Memang, pembatasan tersebut masih
bisa diakali dengan berbagai alternatif, semisal dengan adanya perjanjian
khusus antara Inggris Raya dan negara-negara Uni Eropa untuk memperlakukan
mereka layaknya pemain lokal, seperti di liga Swiss atau memperlonggar aturan
izin kerja bagi pemain Uni Eropa yang ingin bermain di EPL. Namun hal tersebut
juga tidak akan mudah mengingat sangat sulit menciptakan suatu perjanjian hanya
berdasarkan kepentingan sepakbola semata apalagi status Inggris Raya di UE yang
berbeda dengan Swiss, dimana Inggris Raya berstatus desersi, sementara Swiss
berstatus anggota potensial di masa depan.

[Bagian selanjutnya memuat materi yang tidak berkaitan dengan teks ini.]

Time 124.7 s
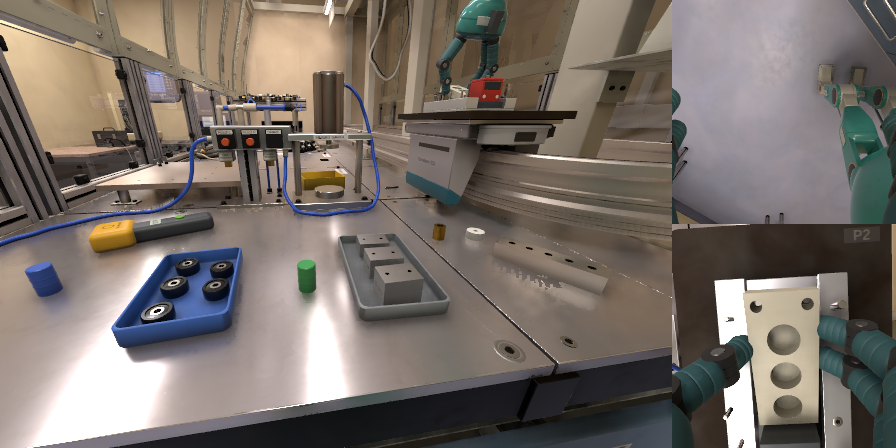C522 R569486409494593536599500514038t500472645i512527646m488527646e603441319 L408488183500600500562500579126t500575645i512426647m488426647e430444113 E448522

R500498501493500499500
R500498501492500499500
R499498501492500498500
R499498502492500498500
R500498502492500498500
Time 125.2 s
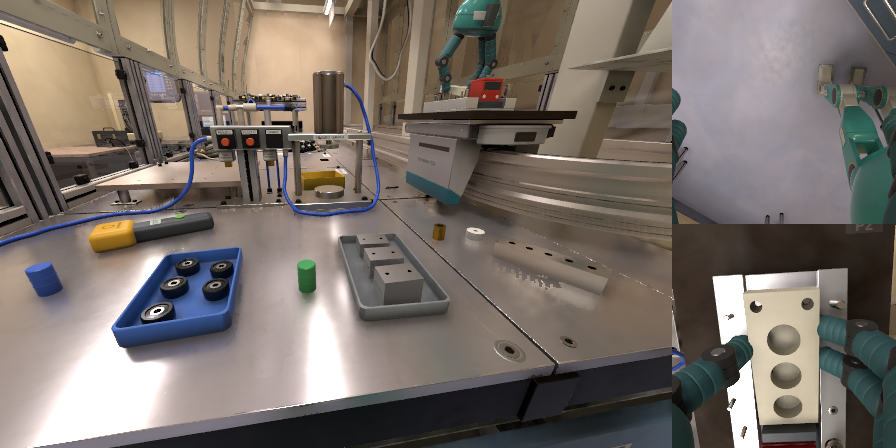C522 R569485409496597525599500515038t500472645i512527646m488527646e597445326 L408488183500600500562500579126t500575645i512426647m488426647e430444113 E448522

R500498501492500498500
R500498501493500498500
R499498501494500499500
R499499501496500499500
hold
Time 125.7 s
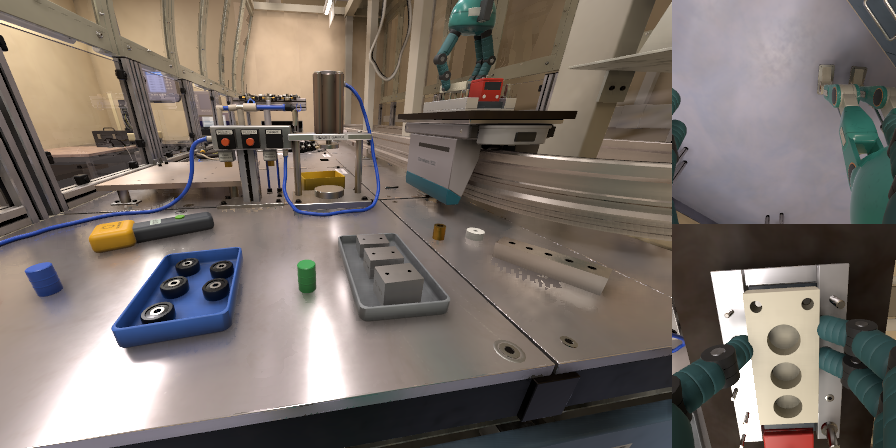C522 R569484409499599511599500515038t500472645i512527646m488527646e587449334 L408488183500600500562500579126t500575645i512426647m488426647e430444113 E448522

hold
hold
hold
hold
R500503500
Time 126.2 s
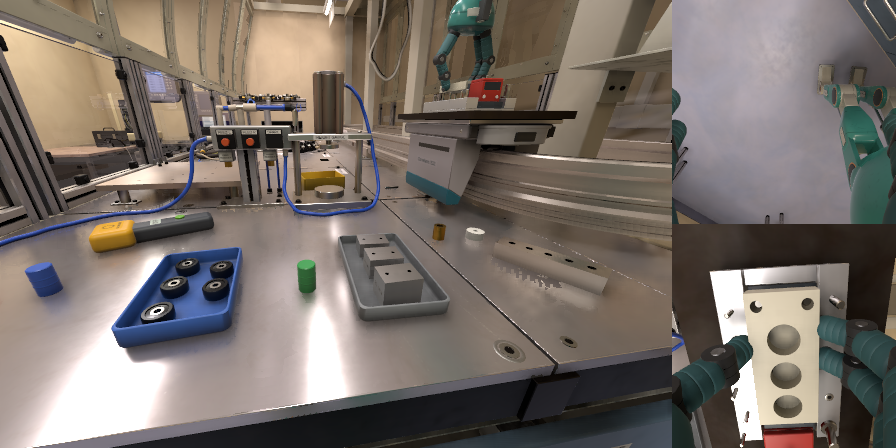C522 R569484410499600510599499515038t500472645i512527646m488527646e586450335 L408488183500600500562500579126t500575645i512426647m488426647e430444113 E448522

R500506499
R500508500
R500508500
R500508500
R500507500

Hal tersebut diyakini akan menjadi
hambatan tersendiri. Namun, jika FA ingin status liga primer tetap gemerlap seperti
saat ini, maka mereka pasti akan mencari jalan terbaik bagi nasib para pemain
UE tersebut di EPL.
Akan tetapi, hal tersebut tidak
selamanya berdampak buruk. Dampak positif yang bisa diraih dari keadaan
tersebut adalah makin besarnya kesempatan bagi pemain asli Inggris Raya untuk
unjuk gigi di liga mereka sendiri. Selama ini, dengan derasnya arus pemain
asing yang masuk di EPL, mereka seakan tersisih dan sulit untuk bersaing dengan
pemain dari luar Inggris Raya. Dengan sulitnya kesempatan bagi pemain UE untuk
merumput di EPL,maka pemain asli Inggris Raya, terutama Inggris akan
mendapatkan kesempatan lebih besar untuk bermain dan berkembang, kedepannya hal
tersebut akan mempengaruhi performa timnas Inggris dengan banyaknya pilihan
pemain, karena selama ini salah satu masalah mereka dalam berpartisipasi di
turnamen besar adalah minimnya pilihan pemain berkualitas yang dapat dipanggil
ke timnas.
Hal-hal positif dan negative dari
Brexit terhadap sepakbola Inggris, terutama EPL tersebut memang harus
diperhatikan oleh para fans sepakbola yang akan memilih untuk tetap atau keluar
dari Uni Eropa pada tanggal 23 Juni nanti, kendati masalah keamanan dan ekonomi
tetap menjadi prioritas utama.
Terakhir,
penulis bukanlah tipikal pendukung model regionalism ala Uni Eropa dan
sejenisnya. Namun, penulis juga tetap menghargai apabila masyarakat Inggris
Raya tetap memilih menjadi anggota Uni Eropa. Maka, bagaimana langkah yang
harus dilakukan demi masa depan Liga Primer pada tanggal 23 Juni nanti?
Jawabannya biarkan rakyat Inggris Raya yang menentukan sendiri nasib mereka.